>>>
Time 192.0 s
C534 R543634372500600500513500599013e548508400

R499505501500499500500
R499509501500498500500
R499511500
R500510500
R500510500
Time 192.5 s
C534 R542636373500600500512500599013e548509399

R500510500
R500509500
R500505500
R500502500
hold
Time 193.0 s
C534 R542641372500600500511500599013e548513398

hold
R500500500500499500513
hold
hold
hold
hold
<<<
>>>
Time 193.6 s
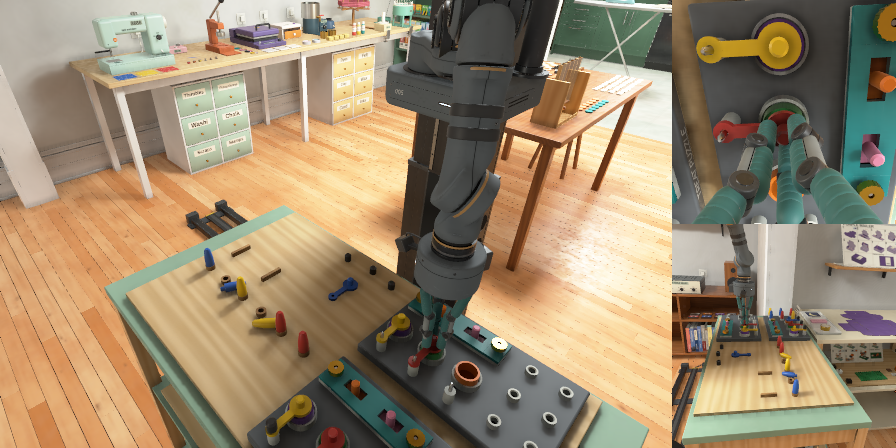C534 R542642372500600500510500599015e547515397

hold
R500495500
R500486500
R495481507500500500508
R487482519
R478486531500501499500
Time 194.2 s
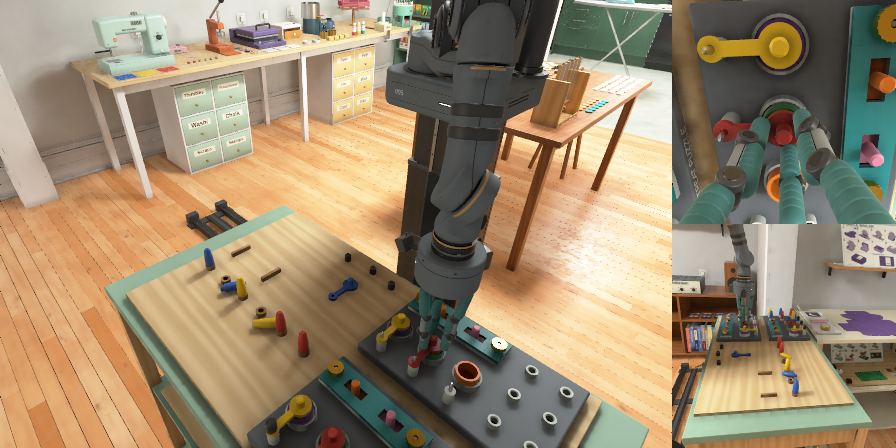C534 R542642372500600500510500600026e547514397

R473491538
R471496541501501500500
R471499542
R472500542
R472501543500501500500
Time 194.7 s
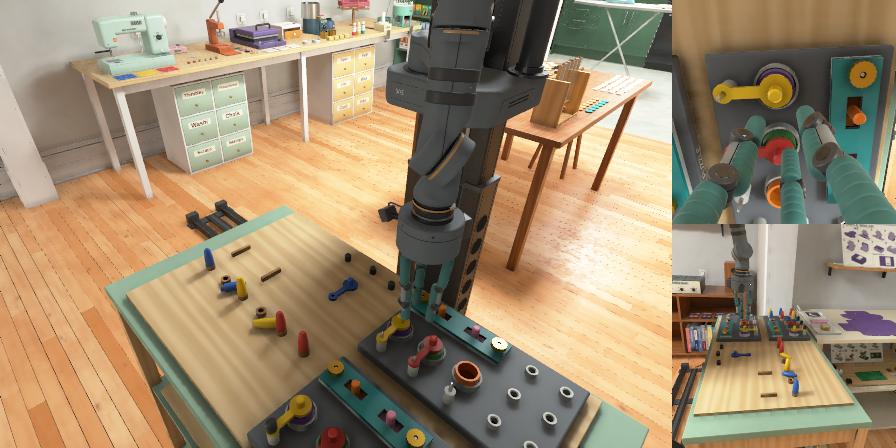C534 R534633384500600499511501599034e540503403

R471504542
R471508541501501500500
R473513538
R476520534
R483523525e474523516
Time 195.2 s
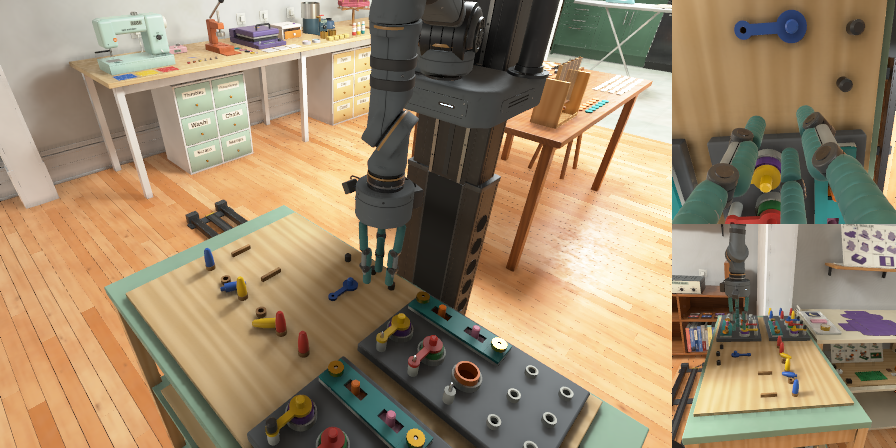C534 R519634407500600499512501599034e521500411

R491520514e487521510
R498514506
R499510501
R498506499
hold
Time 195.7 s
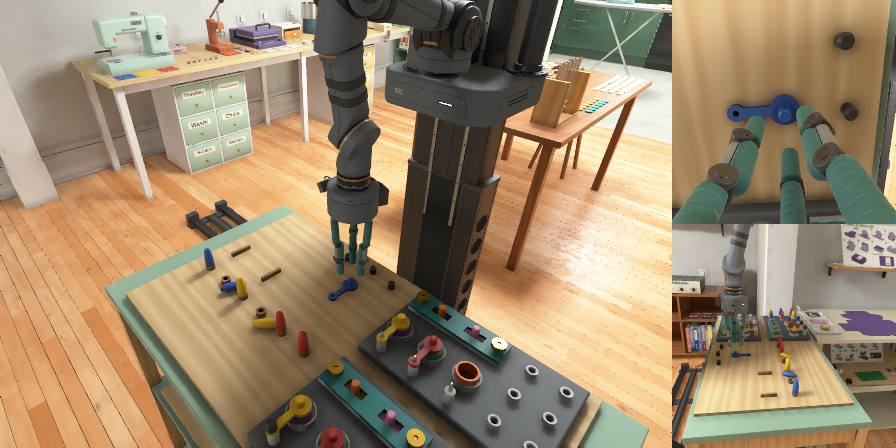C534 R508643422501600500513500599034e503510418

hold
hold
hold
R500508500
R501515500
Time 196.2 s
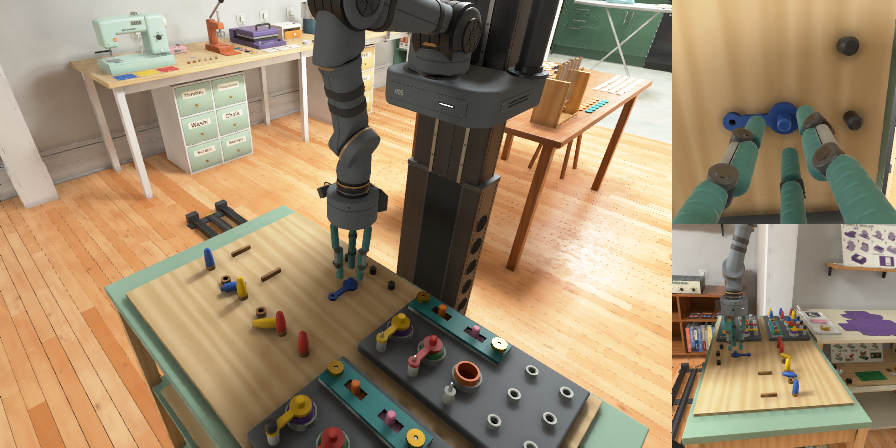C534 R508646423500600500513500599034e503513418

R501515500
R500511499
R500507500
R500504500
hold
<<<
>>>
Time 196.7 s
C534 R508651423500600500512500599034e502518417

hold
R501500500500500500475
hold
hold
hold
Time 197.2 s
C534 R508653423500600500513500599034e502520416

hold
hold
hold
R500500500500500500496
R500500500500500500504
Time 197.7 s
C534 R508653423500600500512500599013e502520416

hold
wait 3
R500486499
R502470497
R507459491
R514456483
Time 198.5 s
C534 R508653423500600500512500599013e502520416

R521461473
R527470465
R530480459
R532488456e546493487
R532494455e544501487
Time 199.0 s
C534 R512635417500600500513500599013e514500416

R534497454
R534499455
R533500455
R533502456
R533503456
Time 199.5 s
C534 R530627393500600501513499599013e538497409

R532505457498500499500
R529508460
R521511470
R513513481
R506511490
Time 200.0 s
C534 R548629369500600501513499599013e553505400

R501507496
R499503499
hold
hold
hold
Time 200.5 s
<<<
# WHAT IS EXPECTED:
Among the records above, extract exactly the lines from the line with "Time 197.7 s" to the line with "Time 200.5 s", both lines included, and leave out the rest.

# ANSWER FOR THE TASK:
Time 197.7 s
C534 R508653423500600500512500599013e502520416

hold
wait 3
R500486499
R502470497
R507459491
R514456483
Time 198.5 s
C534 R508653423500600500512500599013e502520416

R521461473
R527470465
R530480459
R532488456e546493487
R532494455e544501487
Time 199.0 s
C534 R512635417500600500513500599013e514500416

R534497454
R534499455
R533500455
R533502456
R533503456
Time 199.5 s
C534 R530627393500600501513499599013e538497409

R532505457498500499500
R529508460
R521511470
R513513481
R506511490
Time 200.0 s
C534 R548629369500600501513499599013e553505400

R501507496
R499503499
hold
hold
hold
Time 200.5 s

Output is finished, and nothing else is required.